IDW Adds KING AROO To Its Library of American Comics

IDW Adds KING AROO To Its Library of Ame

Though it’s not one of the best-known American comic strips, Jack Kent’s King Aroo is regarded as a classic by those who’ve had a chance to read it. Now, a comprehensive collection of the strip is finally available after almost six decades as part of IDW’s Library of American Comics. We talked with editor Dean Mullaney about the collection, creator Jack Kent, and why this may be the best comic strip you’ve never read. But don’t take our word for it – check out the strips spread throughout this article.

Newsarama: Dean, tell us about the basic premise and characters of King Aroo.

Dean Mullaney: The child-like king presides over the postage stamp-sized kingdom of Myopia. King Aroo has a one-man retinue (and prickly yes man) Yupyop. There's the Beautiful Princess From the Kingdom Next Door; Drexel Dragon, who makes it hot for everyone whenever he loses control of his fire breathing; Prof. Yorgle, who thinks he knows everything—and doesn't!; a kangaroo mailman, Mr. Pennipost; the forgetful Mr. Elephant; and Wanda, the first witch to specialize in misspelling.

Starting with the name of the kingdom, the entire strip is one delightful wordplay after another. There really is no other strip like it.

Nrama: Give us an idea of the strip's reputation and influence.

Mullaney: The strip's lasting reputation is based on the memory of fans such as Roy Thomas and Maggie Thompson, who read the strip when it was originally syndicated, and cartoonists who were lucky enough to come across clipped strips.

Aside from them, its reputation is based primarily on a single 1953 collection by Doubleday, and the samples in the Smithsonian Book of Newspaper Comics and issue # 21 of Nemo magazine, published in 1986. Because it wasn't seen by that many readers, King Aroo did not have a great influence. With the publication of this Library of American Comics series, we fully expect that to change.

Nrama: Given that the strip had fallen into relative obscurity, how did you first become aware of it? What was your initial reaction to it?

Mullaney: Like most people, I first became aware of King Aroo from the examples that Bill Blackbeard included in The Smithsonian Book of Newspaper Comics, and was enchanted by its charm. Later, on visiting Bill, he graciously let me look through his collection of clipped strips, and I was hooked.

Nrama: You worked closely with Jack Kent's family in putting this together -- tell us about some of the things you discovered.

Mullaney: This book contains the first full biography of Jack Kent by my associate editor, Bruce Canwell. In researching Kent's life and career, Bruce and I discovered so much new information about Kent's life from newspaper archives, particularly in Kent's hometown of San Antonio.

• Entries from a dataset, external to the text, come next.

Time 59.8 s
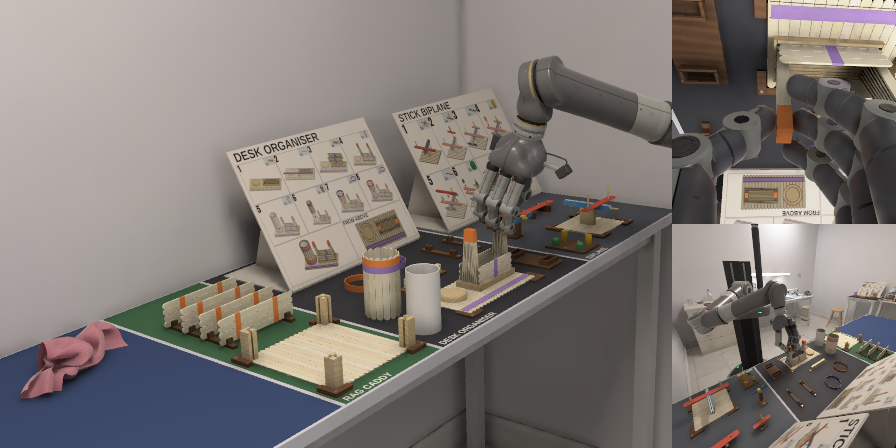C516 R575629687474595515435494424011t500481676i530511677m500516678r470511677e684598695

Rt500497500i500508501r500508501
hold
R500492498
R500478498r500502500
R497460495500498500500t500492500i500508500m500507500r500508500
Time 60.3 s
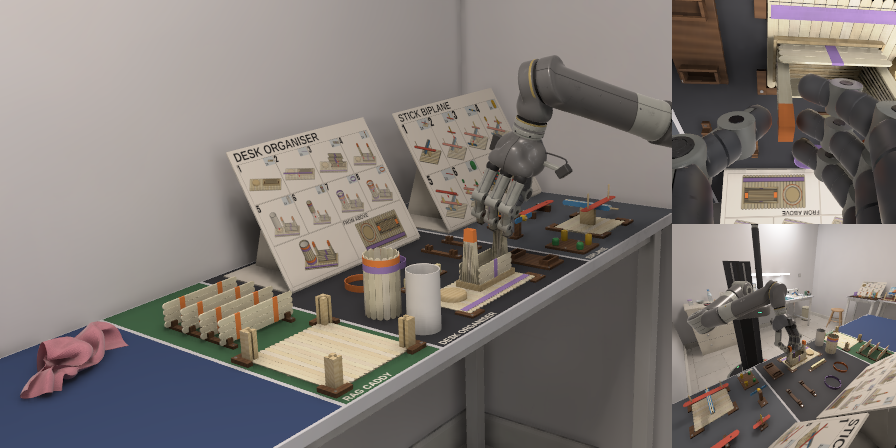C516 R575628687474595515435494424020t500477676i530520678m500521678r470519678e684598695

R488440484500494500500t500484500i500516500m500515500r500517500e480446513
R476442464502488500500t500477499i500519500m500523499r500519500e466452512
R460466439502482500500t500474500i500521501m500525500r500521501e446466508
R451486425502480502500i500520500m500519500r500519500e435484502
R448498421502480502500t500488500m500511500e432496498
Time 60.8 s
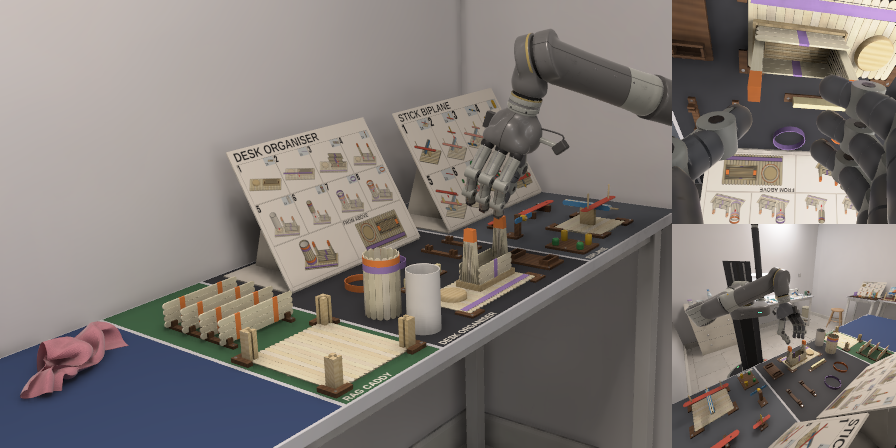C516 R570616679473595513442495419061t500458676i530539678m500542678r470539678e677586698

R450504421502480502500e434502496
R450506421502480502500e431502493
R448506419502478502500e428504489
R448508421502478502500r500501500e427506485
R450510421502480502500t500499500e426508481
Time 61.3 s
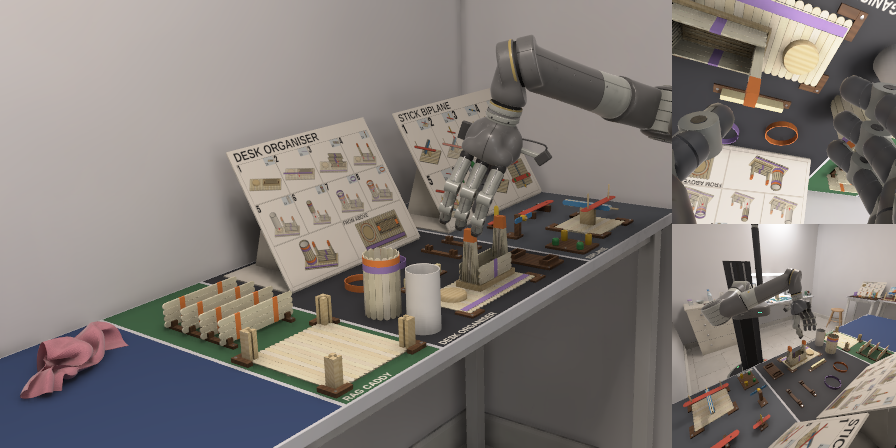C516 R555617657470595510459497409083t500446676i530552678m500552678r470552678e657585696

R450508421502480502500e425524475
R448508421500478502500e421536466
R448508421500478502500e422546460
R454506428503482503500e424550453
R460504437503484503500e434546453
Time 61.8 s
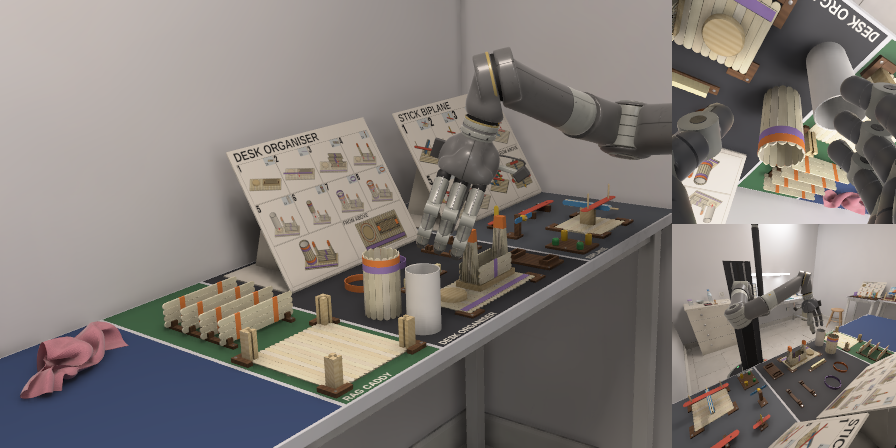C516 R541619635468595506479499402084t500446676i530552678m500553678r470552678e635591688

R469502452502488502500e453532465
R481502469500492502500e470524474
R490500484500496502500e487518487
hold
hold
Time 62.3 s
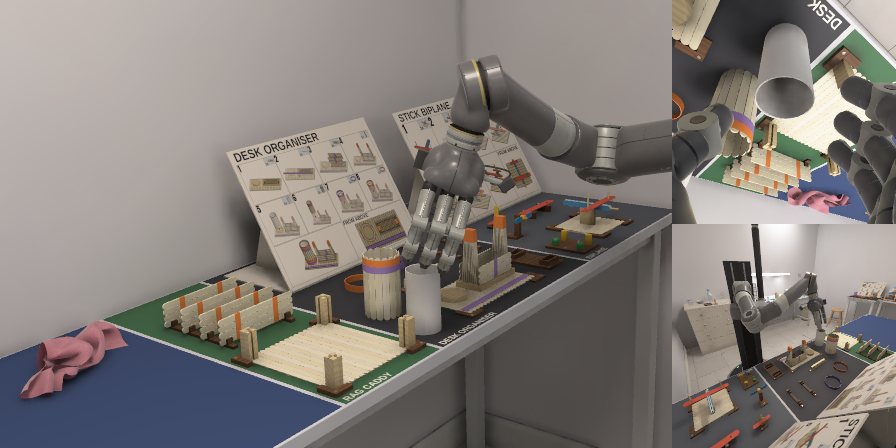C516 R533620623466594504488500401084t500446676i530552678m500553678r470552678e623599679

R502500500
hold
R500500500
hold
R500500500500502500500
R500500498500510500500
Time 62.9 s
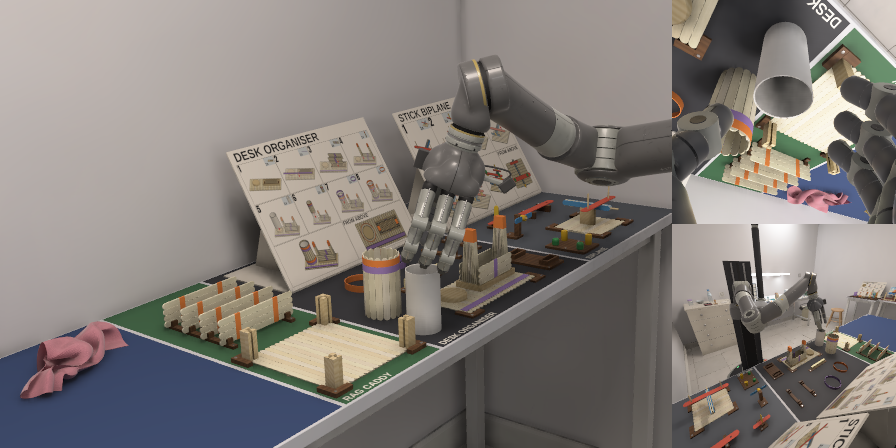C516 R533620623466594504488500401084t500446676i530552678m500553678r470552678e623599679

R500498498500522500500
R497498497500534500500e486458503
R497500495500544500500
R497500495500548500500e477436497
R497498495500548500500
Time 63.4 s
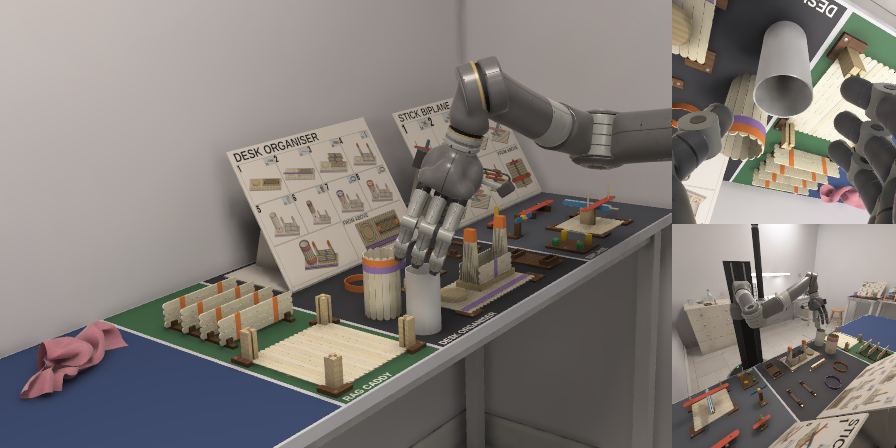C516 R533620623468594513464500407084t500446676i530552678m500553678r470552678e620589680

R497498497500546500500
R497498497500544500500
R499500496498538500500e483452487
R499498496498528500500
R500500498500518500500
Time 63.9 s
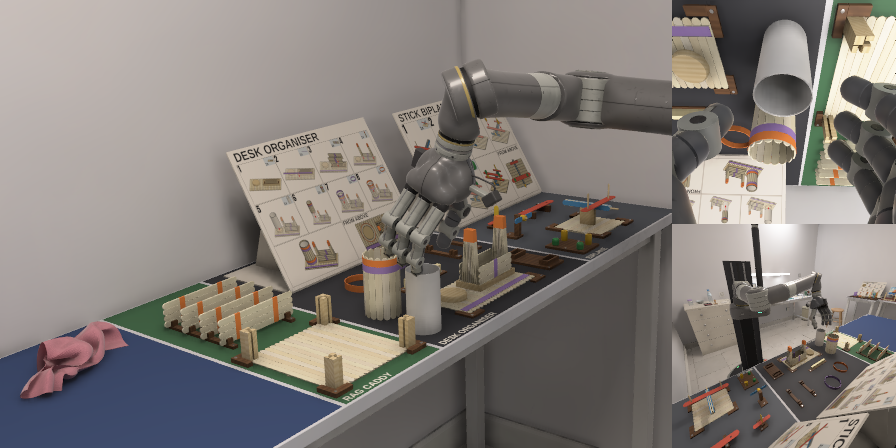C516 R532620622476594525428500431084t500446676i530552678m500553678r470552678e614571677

Much of what we discovered was a revelation to Kent's own son. For example, no one knew that Kent, who had a lifelong dream to become a professional cartoonist, didn't come to King Aroo from nowhere. He had been an assistant to Elmer Woggon on Big Chief Wahoo, and tried selling other strips before Aroo.

Nrama: And I think our readers might like to know that Kent was one of the original fanboys. (laughs) Tell them about his relationship with many of the great cartoonists.

Mullaney: Yes, indeed. Long before the days of fanzines and comics conventions, Kent was among a group of cartoon aficionados who collected and traded original newspaper strip art. The teenaged Kent struck up a correspondence with his idol, Krazy Kat's George Herriman, that lasted several years.

A late-1930s newspaper article shows Kent proudly standing before the original Krazy Kat Sunday that Herriman sent him. For several years he was also included on Milton Caniff's Christmas card list.

Nrama: He was also one of the early creators to really "go it alone" by syndicating his own work -- tell us a little about this. Was this a unique set of circumstances, and did he set any kind of precedent for future creators.

Mullaney: At first, the strip was syndicated by McClure. Although King Aroo was lauded by critics, it was never a huge commercial success. By the late '50s, very few papers carried it. The only paper than ran it from its beginning in 1950 until the end in 1965 was the San Francisco Chronicle. From 1957 until 1960, King Aroo could only be seen in that single paper.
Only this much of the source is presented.